For now, I'm calling it the Watchlist Project.

The basic features are what you'd expect. I'll be logging what I've watched, what I'm watching, and what I plan to watch. That gives me the raw data to chew on. But that isn't the grand idea. The real goal is to build a system that can form a kind of "taste profile" from that data - not a demographic caricature ("you watched a sci-fi film, here are nine more sci-fi films") but a more nuanced sense of mood, tone, themes, pacing, emotional temperature, and the kinds of creative risks I tend to gravitate toward.

I want a system that can say:

"You gravitate toward character-driven stories with moral tension and a hint of cosmic unease. Try this obscure Norwegian gem from the 90s. Trust me."

The Core Idea: A Taste Profile That Actually Means Something

Instead of pigeonholing me into genres, the system will aim to capture things that matter more:

Mood and emotional temperature
Themes and ideas beneath the surface
Story structure and pacing
Creative risk and stylistic fingerprints
Patterns that aren't obvious but feel intuitive when surfaced

The goal isn't "more sci-fi because you watched sci-fi."
The goal is "here's something you never would have clicked on, but will absolutely enjoy."

The Tech Behind the Scenes

I spend most of my professional life in PHP and web development, so naturally that's where the backbone of this project starts.

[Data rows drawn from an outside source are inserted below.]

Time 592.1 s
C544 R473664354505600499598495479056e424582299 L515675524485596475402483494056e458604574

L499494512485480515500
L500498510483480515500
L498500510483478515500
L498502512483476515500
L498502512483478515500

But I'll use whatever languages or tools are appropriate for the task at hand.

I'll be breaking the system architecture into the following stages.

Data Ingestion Layer

Pulling raw data from the following sources:

Manual entries (films watched, in progress, want to watch)
External APIs (TMDB primarily)
Optional metadata sources (Letterboxd CSV export, IMDb ratings, etc.)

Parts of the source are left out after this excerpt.